Many say they know me.
I’ve long lost the ability to feel like most people do. Through my trials in life I hardened too much, and shredded any vulnerabilities I had. Just to be sure no one could ever use them against me. But when you shred the vulnerabilities, you aren’t just getting rid of what makes you weak, you shred what connects you to others. Those vulnerabilities are also what allow you to share feelings with those around you.
I’m only half dead, I tell myself.
Growing up I used to have a very special place I would frequent. It was an old quarry. Dug up long before the time of having to fill it in when you were done stripping out the limestone. The quarry was old, and nature had taken it back. The hole slowly filled with water, the walls eroded and plants began to grow. Before long, time had fixed what humans had left in ruin. I felt a connection with this place.
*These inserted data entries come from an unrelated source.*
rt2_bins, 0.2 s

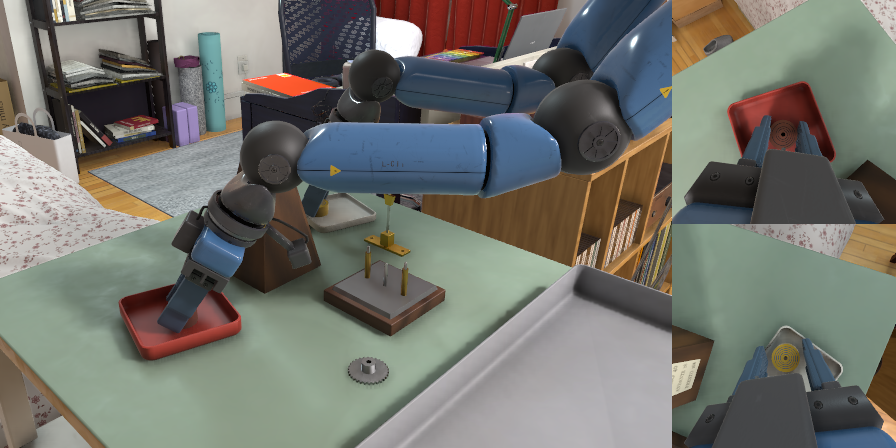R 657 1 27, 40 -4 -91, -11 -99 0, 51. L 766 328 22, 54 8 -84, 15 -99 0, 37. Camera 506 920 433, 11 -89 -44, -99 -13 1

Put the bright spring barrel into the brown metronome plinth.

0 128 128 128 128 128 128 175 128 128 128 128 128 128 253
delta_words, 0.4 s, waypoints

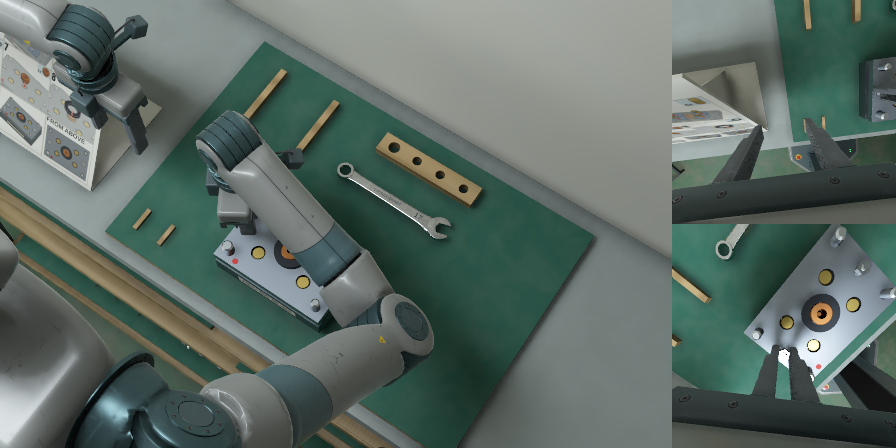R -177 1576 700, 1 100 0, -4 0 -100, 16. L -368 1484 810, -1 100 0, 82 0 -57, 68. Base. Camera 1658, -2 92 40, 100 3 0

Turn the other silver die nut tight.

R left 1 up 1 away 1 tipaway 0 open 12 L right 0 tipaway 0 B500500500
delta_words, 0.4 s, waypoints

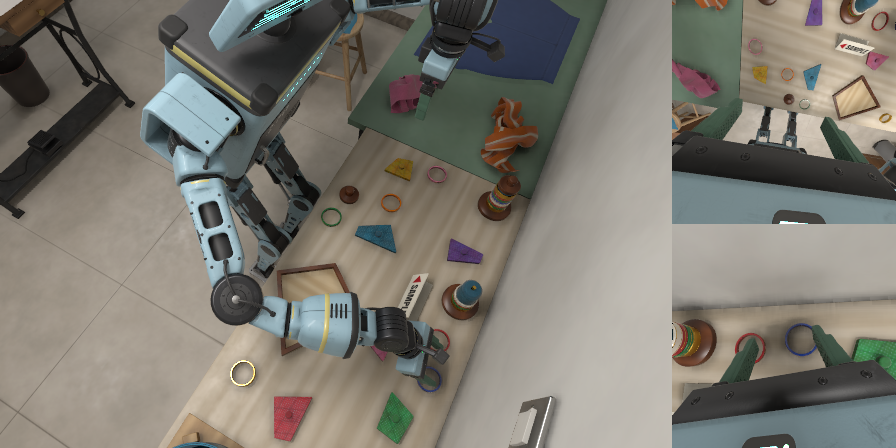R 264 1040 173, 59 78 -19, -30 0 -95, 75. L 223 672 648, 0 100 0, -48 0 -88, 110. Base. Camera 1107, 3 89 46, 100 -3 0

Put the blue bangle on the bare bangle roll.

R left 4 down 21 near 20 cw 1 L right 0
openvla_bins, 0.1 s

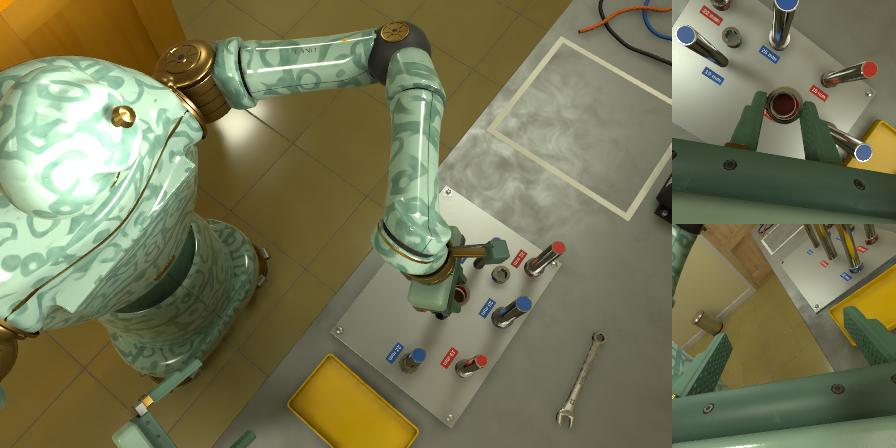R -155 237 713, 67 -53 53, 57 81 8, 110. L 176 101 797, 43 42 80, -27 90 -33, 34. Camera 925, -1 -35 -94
Time could heal the world.
This seemingly insignificant place deep in the woods, had become a place that softened me. If I was struggling with sadness, or was overwhelmed, I could count on that place. Whether it be sunlight, or moonlight, the shimmer of that water resonated in me. I was at peace there, I didn’t have to worry about anything. I could be free.
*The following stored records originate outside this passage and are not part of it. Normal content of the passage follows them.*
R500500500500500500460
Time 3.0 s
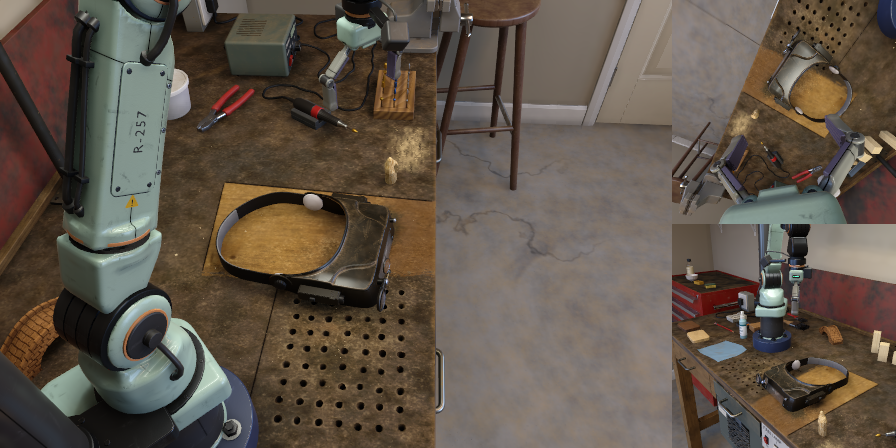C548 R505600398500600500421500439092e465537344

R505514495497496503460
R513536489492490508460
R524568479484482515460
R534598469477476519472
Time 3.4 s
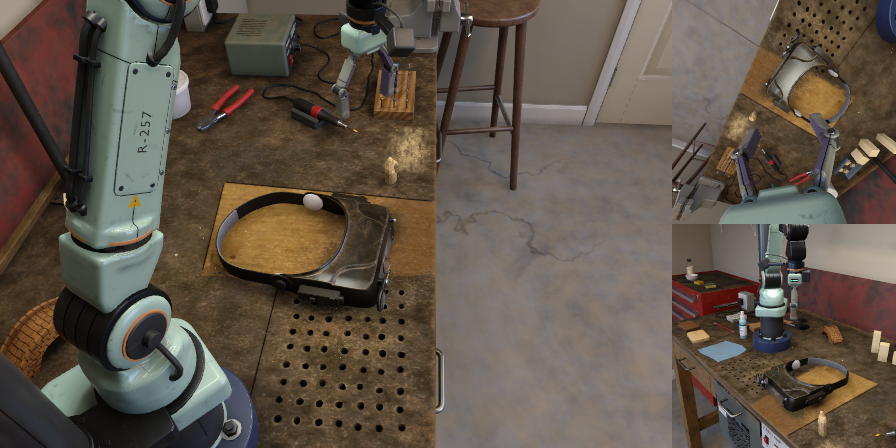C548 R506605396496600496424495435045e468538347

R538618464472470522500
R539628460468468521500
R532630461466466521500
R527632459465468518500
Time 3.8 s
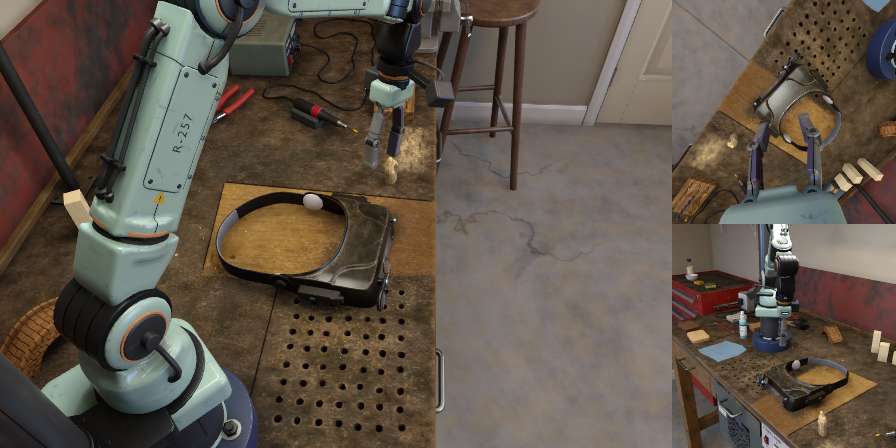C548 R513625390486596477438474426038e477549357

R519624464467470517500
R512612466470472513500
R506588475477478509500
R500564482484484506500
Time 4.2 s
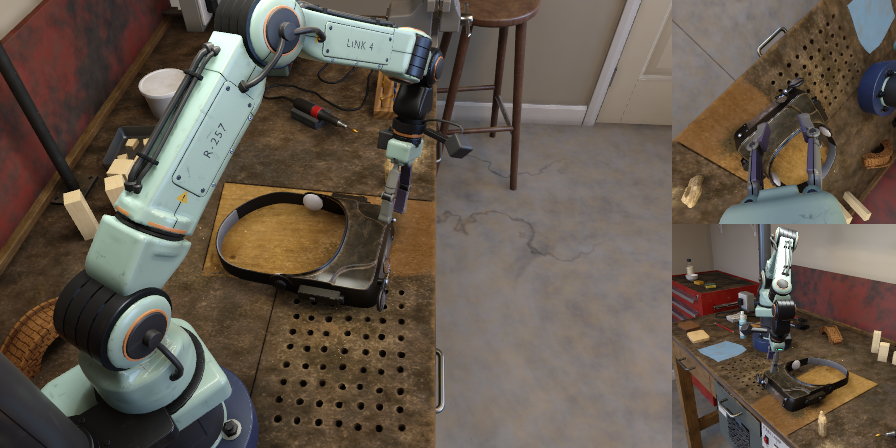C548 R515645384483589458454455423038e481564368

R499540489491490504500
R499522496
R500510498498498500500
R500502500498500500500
However I would stand alone.
I could softly cry, or cry out in sorrow, as loud as my heart desired. I could scream out my desires for the world to hear. Only my ears to hear the echo. The wind would surely hide my cries from others. The birds’ calls, and sounds of rustling leaves filled the skies. “Beat damn you!” I could cry, gripping my chest. “I just want to feel!” I’d fall to my knees, begging.
“Please tell me why.”
As I slowly stepped down the now overgrown path I had walked hundreds of times before, these endless memories came back. I merely picked them back up along the way. The emotions stored in this place, only the trees knew my woes. Thorns grabbed me, trying to slow me down, or risk getting hurt. I calmly walked through, I knew my destination.
It was just within reach.
I now stood at the shore. How long had it been since I went there for answers. I am now a man. The cold air breezed against my cheeks. I watched the wind skip across the surface of the water, leaving small ripples. “I just want to feel.” I whisper softly. Crouching down, I place a finger to the water, sending out my own influence to this place. The wind erases it. How many times had I begged myself. I stare into my reflection, “perhaps you can still feel.”
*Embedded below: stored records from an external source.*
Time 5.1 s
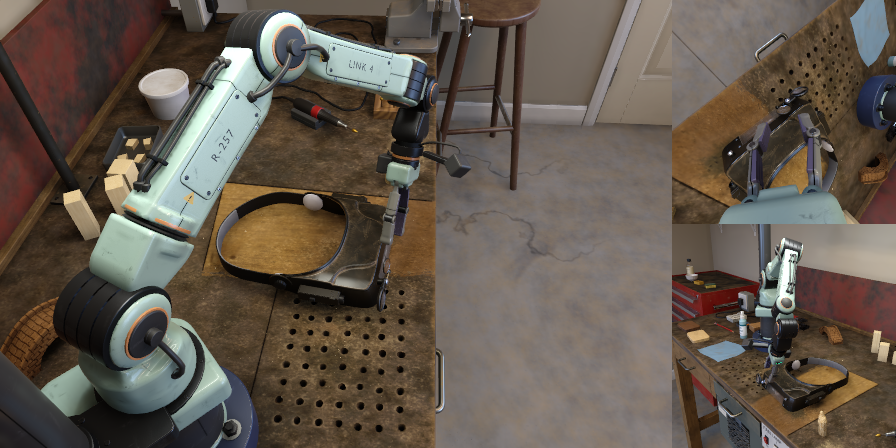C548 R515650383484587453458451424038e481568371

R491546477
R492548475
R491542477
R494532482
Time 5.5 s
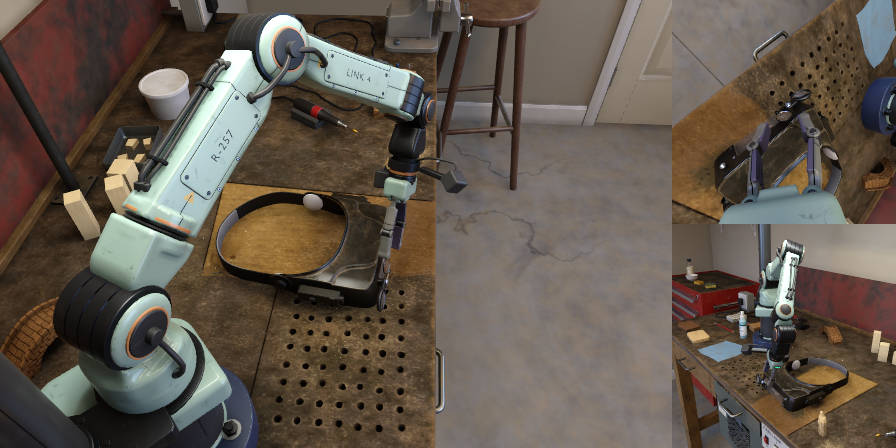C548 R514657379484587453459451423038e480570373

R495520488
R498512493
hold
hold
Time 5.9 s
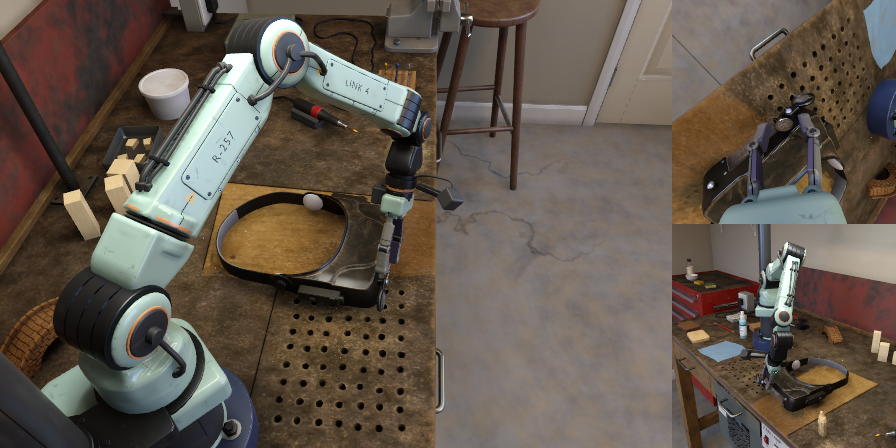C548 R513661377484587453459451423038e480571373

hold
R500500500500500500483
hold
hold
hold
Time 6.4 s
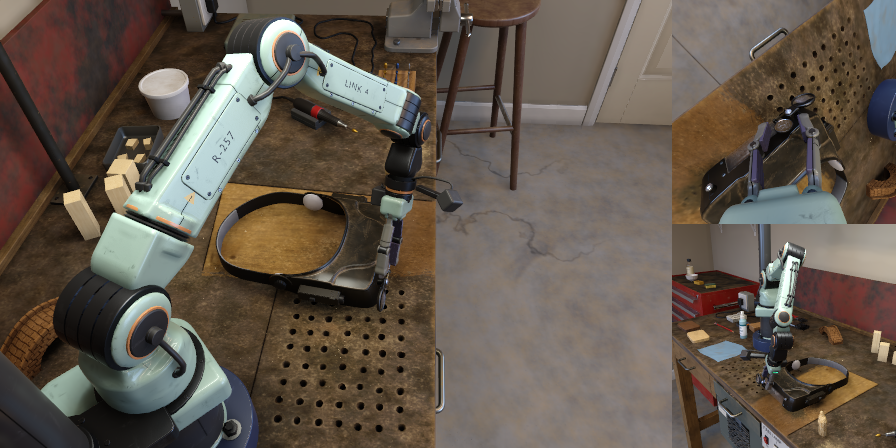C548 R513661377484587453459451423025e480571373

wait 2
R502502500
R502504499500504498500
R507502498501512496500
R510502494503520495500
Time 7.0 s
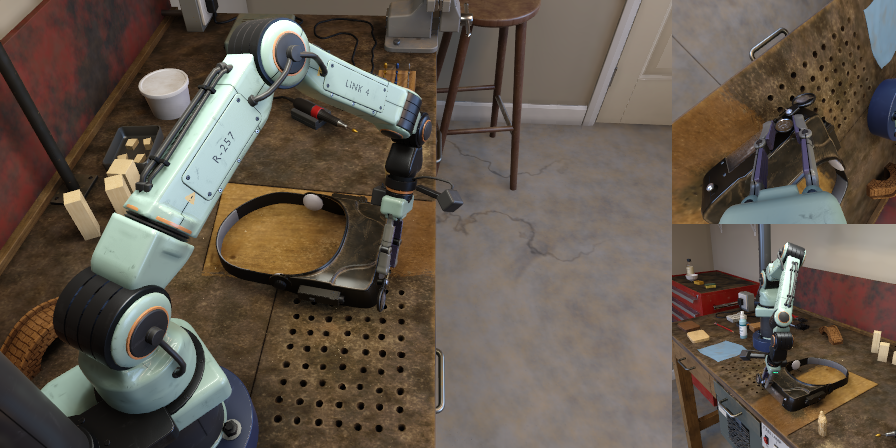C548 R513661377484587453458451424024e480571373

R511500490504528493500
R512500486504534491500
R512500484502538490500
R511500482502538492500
But I would find no answers there.
This place had always been my sanctuary. I climbed the wooded hills, to return to that overgrown path. I looked back at the calm waters behind me, instinctively gripping my chest. I had not left my emotions in this place, I still carried them. They were still just beneath the surface. I just need something to make a big enough splash, and release my emotions into the sky.